Agent Communication

Biologically, communication is closely related to and probably originated from cooperation. For example, vervet monkeys can make different vocalizations to warn other members of the group about different predators. Similarly, communication can be crucially important in MARL for cooperation, especially for the scenarios where a large number of agents work in a collaborative way, such as autonomous vehicles planning, smart grid control, and multi-robot control. Communication enables agents to behave collaboratively.

ATOC

There are several approaches for learning communication in MARL. However, information sharing among all agents or in predefined communication architectures that existing methods adopt can be problematic. When there is a large number of agents, agents hardly differentiate valuable information that helps cooperative decision making from globally shared information, and hence communication barely helps and could even jeopardize the learning of cooperation. Moreover, in real-world applications, it is costly that all agents communicate with each other, since receiving a large amount of information requires high bandwidth and incurs long delay and high computational complexity. Predefined communication architectures might help, however they restrict communication among specific agents and thus restrain potential cooperation. To tackle these difficulties, we propose an attentional communication model, ATOC, to enable agents to learn effective and efficient communication under partially observable distributed environment for large-scale MARL. Inspired by recurrent models of visual attention, we design an attention unit that receives encoded local observation and action intention of an agent and determines whether the agent should communicate with other agents to cooperate in its observable field. If so, the agent, called initiator, selects collaborators to form a communication group for coordinated strategies. The communication group dynamically changes and retains only when necessary. We exploit a bi-directional LSTM unit as the communication channel to connect each agent within a communication group. The LSTM unit takes as input internal states and returns thoughts that guide agents for coordinated strategies.

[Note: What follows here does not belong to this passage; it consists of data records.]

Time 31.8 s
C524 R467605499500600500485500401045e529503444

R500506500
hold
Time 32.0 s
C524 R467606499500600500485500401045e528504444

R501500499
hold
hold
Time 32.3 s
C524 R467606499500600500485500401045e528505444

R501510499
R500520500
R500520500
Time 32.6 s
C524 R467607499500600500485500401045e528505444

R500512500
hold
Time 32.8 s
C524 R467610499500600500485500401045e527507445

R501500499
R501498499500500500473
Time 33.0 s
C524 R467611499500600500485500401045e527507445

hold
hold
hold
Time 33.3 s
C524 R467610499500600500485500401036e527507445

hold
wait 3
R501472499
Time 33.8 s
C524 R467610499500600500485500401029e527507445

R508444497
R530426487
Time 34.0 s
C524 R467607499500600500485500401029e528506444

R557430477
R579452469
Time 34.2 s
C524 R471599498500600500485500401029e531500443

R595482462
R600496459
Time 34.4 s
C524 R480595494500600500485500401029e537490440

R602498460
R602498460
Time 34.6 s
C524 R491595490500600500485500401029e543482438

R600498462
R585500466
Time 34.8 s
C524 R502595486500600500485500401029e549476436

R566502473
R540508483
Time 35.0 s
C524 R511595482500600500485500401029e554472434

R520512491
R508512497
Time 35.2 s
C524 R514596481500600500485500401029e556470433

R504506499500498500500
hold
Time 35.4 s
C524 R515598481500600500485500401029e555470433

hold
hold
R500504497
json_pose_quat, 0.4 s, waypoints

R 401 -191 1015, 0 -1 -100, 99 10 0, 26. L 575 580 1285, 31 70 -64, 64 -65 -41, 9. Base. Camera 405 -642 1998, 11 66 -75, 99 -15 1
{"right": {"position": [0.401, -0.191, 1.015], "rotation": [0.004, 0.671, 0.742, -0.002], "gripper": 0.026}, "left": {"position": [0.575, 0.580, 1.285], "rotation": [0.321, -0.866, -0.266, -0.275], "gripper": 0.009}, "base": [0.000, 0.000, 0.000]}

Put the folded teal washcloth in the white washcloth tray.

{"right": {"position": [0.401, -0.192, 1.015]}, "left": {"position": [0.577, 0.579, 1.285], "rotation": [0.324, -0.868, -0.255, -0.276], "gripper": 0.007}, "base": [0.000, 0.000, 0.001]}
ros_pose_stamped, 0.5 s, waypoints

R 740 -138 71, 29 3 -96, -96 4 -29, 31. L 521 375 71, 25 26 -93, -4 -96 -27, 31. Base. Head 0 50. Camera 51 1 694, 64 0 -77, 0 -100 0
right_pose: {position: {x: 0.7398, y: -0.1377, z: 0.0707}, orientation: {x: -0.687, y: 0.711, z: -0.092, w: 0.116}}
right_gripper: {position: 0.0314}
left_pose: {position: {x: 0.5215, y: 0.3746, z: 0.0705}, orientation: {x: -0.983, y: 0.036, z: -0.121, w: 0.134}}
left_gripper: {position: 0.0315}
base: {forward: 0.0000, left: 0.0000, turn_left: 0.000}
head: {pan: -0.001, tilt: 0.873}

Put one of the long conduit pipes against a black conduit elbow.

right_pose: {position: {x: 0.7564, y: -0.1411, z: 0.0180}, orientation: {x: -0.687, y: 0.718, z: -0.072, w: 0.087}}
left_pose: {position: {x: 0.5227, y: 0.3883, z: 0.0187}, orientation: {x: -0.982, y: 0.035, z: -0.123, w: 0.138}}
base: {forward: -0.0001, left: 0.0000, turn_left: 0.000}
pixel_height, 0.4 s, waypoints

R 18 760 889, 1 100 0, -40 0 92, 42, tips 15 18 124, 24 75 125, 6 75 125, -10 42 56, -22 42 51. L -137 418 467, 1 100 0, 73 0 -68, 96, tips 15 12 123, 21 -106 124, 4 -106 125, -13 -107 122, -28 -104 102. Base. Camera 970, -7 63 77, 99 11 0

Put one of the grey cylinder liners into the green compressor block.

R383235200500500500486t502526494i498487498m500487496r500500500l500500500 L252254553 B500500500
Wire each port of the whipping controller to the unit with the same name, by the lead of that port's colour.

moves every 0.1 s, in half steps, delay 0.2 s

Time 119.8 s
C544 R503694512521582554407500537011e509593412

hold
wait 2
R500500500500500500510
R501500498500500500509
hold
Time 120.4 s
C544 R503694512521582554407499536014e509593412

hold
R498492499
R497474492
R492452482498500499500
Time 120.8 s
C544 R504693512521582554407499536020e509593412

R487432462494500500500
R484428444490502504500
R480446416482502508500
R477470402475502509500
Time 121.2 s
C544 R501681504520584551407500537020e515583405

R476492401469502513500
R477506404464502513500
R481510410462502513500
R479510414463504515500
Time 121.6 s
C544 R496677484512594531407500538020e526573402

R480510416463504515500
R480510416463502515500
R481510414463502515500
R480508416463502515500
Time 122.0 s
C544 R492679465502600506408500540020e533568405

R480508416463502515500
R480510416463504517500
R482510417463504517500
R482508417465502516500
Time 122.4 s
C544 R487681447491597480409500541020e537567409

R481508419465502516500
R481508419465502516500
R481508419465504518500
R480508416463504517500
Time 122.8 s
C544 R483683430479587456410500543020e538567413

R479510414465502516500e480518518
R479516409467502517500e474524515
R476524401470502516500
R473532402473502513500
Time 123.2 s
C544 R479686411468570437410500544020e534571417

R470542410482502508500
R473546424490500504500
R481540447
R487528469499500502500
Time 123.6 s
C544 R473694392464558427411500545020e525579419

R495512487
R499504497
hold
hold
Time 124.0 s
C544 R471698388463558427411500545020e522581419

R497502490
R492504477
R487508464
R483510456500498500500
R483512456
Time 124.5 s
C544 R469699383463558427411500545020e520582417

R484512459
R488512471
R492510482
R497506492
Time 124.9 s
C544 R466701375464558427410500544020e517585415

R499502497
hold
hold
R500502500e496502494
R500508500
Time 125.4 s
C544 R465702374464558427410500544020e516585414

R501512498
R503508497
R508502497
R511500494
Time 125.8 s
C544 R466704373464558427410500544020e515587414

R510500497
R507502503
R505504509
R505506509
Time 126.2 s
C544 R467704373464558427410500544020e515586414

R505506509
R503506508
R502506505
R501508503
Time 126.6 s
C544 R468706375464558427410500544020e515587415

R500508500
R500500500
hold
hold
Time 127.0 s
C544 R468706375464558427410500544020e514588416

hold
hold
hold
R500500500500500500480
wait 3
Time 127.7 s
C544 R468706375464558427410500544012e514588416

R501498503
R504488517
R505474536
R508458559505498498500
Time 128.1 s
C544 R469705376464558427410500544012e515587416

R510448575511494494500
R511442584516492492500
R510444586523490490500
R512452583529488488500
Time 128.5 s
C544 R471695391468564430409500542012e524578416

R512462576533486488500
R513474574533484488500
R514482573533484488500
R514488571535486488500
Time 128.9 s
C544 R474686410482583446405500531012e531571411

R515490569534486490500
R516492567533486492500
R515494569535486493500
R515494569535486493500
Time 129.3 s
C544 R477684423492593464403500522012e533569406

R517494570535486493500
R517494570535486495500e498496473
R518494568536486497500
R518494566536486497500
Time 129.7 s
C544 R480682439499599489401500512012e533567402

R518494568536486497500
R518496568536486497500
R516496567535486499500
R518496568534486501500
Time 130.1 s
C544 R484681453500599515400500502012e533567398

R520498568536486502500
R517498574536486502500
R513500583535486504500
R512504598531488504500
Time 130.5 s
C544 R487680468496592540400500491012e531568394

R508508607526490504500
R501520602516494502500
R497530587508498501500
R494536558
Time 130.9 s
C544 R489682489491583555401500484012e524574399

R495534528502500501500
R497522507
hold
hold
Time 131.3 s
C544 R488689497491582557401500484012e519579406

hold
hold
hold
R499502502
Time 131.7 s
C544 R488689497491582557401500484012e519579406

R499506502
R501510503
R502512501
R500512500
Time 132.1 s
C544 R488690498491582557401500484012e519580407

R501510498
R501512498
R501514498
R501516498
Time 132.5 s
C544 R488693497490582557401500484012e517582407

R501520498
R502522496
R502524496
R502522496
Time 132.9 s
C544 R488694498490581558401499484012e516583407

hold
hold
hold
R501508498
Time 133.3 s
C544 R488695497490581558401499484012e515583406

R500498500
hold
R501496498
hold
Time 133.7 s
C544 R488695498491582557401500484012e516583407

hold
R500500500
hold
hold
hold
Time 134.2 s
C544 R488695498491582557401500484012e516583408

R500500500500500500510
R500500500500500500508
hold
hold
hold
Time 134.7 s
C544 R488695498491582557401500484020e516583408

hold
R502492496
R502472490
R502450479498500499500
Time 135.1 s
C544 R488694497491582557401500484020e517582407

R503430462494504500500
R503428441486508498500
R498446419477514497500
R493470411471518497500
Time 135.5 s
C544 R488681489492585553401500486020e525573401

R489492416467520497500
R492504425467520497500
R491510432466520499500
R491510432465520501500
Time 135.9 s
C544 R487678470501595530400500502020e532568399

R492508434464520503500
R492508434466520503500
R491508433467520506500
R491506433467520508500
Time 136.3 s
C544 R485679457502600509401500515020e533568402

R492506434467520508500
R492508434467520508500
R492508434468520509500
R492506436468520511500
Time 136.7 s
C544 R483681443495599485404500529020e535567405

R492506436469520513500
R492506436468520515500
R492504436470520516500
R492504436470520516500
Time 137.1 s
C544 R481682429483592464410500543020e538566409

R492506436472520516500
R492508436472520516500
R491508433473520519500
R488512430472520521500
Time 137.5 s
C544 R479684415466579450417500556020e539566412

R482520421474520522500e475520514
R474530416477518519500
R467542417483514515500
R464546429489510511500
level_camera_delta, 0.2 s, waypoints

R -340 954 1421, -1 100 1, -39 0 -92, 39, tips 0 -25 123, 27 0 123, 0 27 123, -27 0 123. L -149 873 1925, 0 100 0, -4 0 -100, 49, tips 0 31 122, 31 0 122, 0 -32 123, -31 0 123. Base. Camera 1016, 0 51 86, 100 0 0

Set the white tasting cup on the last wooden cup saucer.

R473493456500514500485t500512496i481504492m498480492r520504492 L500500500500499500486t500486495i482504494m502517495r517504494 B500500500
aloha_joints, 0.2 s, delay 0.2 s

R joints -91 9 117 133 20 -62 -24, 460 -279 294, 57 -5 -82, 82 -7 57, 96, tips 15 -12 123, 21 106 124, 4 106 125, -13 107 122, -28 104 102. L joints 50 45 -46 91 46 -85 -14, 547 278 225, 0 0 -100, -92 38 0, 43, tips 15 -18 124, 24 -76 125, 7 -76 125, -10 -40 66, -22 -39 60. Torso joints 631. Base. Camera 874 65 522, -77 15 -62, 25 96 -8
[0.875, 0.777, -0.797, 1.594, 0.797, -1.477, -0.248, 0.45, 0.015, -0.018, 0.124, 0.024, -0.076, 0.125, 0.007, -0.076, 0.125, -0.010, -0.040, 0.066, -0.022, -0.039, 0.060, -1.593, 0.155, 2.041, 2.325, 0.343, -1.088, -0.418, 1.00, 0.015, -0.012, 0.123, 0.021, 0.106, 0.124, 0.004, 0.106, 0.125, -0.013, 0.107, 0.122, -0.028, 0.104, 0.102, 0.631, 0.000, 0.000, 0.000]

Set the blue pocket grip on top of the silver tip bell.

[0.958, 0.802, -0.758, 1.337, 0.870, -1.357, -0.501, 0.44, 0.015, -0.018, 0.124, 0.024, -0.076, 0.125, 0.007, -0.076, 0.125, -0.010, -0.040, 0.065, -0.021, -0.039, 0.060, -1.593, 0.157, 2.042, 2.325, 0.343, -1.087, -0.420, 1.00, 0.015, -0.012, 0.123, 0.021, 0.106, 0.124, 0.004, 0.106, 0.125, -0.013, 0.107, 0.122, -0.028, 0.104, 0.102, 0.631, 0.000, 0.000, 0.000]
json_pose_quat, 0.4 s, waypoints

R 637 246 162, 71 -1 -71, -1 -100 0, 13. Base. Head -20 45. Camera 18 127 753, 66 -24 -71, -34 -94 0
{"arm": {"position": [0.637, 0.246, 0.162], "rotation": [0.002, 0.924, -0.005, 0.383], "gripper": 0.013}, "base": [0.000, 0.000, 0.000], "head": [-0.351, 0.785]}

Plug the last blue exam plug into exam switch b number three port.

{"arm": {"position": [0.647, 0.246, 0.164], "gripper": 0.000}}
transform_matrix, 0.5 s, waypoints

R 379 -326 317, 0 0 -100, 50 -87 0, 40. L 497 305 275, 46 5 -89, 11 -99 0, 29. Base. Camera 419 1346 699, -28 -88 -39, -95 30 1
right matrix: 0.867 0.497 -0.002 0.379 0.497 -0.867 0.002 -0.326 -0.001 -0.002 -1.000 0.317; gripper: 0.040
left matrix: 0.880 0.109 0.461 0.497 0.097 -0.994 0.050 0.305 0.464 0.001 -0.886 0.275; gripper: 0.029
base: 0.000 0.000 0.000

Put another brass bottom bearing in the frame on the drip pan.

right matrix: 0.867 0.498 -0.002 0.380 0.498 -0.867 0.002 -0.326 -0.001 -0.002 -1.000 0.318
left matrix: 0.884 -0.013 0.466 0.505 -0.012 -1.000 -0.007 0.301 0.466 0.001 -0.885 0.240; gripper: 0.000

The LSTM unit selectively outputs important information for cooperative decision making, which makes it possible for agents to learn coordinated strategies in dynamic communication environments. ATOC agents are able to develop coordinated and sophisticated strategies in various cooperation scenarios.

I2C

Most existing work of multi-agent communication focuses on broadcast communication, which is not only impractical but also leads to information redundancy that could even impair the learning process. To tackle these difficulties, we propose Individually Inferred Communication (I2C), a simple yet effective model to enable agents to learn a prior for agent-agent communication. The prior knowledge is learned via causal inference and realized by a feed-forward neural network that maps the agent’s local observation to a belief about who to communicate with. The influence of one agent on another is inferred via the joint action-value function in multi-agent reinforcement learning and quantified to label the necessity of agent-agent communication. Furthermore, the agent policy is regularized to better exploit communicated messages. Empirically, we show that I2C can not only reduce communication overhead but also improve the performance in a variety of multi-agent cooperative scenarios, comparing to existing methods.